Finally, the chart entries indicate areas that may need attention. Where available, guidelines or potential solutions are listed.

More detail on disabilities and circumstances follows.

Mobility

Hearing

Vision

Speech

Cognition


Using the filters

Scope

This filter is a checklist for product managers, product development core team members, people doing Opportunity Analyses, or anyone who is involved with new products and services during their earliest phases. It is also intended to be used by product teams in later phases of design and development, as the functionality and customer operation of the product becomes fully defined.

This filter is general. It applies to any computer- or screen-based product or service. It will alert the reader to potential accessibility problems. It will also suggest, where available, types of solutions. It is not as detailed as the platform-specific guidelines listed in the References section.

Moreover, each product has its own specific technical and market considerations, and product teams will need to determine what works best for their product.

For example, it is often useful to give audio feedback to people with visual impairments. Does that mean that every time a key is pressed the key name should be echoed back ("CONTROL," "C")? Or is it enough to give audio confirmation of the action performed ("Operation canceled.")? For accessibility questions - as with any questions about how customers will use the product - it is crucial to involve customers in the design and determine their precise needs.

Also, this filter is broad. It covers equipment (CPE) as well as network components. It covers issues that may seem beyond a single product manager's scope. Why?

Relationship to other resources

Because this filter is general and broad, it is not the final word on universal design. Consult this filter early in product development to anticipate barriers to use. Use the filter as a checklist to evaluate the product concept.

You may want assistance in:

Pacific Bell's Deaf and Disabled Market Group and Human Factors Engineering group can help. Contact information is in the "Further information" section at the end of this document.

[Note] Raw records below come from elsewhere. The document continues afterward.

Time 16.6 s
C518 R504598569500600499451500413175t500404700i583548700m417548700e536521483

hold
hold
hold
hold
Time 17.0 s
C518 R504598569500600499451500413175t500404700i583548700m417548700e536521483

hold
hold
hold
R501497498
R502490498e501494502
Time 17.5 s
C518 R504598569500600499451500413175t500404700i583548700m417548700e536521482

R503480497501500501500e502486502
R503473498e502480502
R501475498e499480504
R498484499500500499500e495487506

Computer- and screen-based interface filter

1. Find out about the product

Mobility

Consider media targeted to this customer group. (The same applies for Hearing, Vision, and Speech below).

Hearing

Ensure that TV ads are closed captioned.

If product information is obtained by calling a person in a service center, TTY access is also needed. If product information comes from an interactive voice response system, TTY access to it is also desirable.

If there is TTY access to the service center, customer service representatives should be trained on TTY use and tested periodically. If there is no TTY access, customer service representatives should be trained on relay service calls. Alternative means of requesting information (mail, online) are useful for deaf and hard of hearing people.

Vision

If bill inserts are used to promote the product, provide information in the same media that are used for bills - large print, Braille, and electronic documents. Detailed product information may also be provided online.

Ensure that TV advertisements are understandable by people who cannot read the screen. Consider Audio Description.

Speech

If product information is obtained by calling a person in a service center, alternative means (mail, online, TTY) are needed.

Customer service representatives need to be trained to recognize slow, slurred, or effortful speech (dysarthria) as well as speech spoken by someone with a respirator. In some cases these customers may be using a speech relay service; service representatives should expect a slower pace of interaction.

Cognition

Provide clear identification of the product name and features, plus a way to get further information. Detailed information may be provided online or in brochures that can be read at the customer's preferred pace.

2. Order the product

Mobility

Some people may not be able to lift or handle printed material such as product catalogs. Provide it in an alternate format, such as electronically.

Hearing

TTY access to service representatives is needed. TTY access to IVR ordering systems is desirable. [See #1, "Find out about the product."]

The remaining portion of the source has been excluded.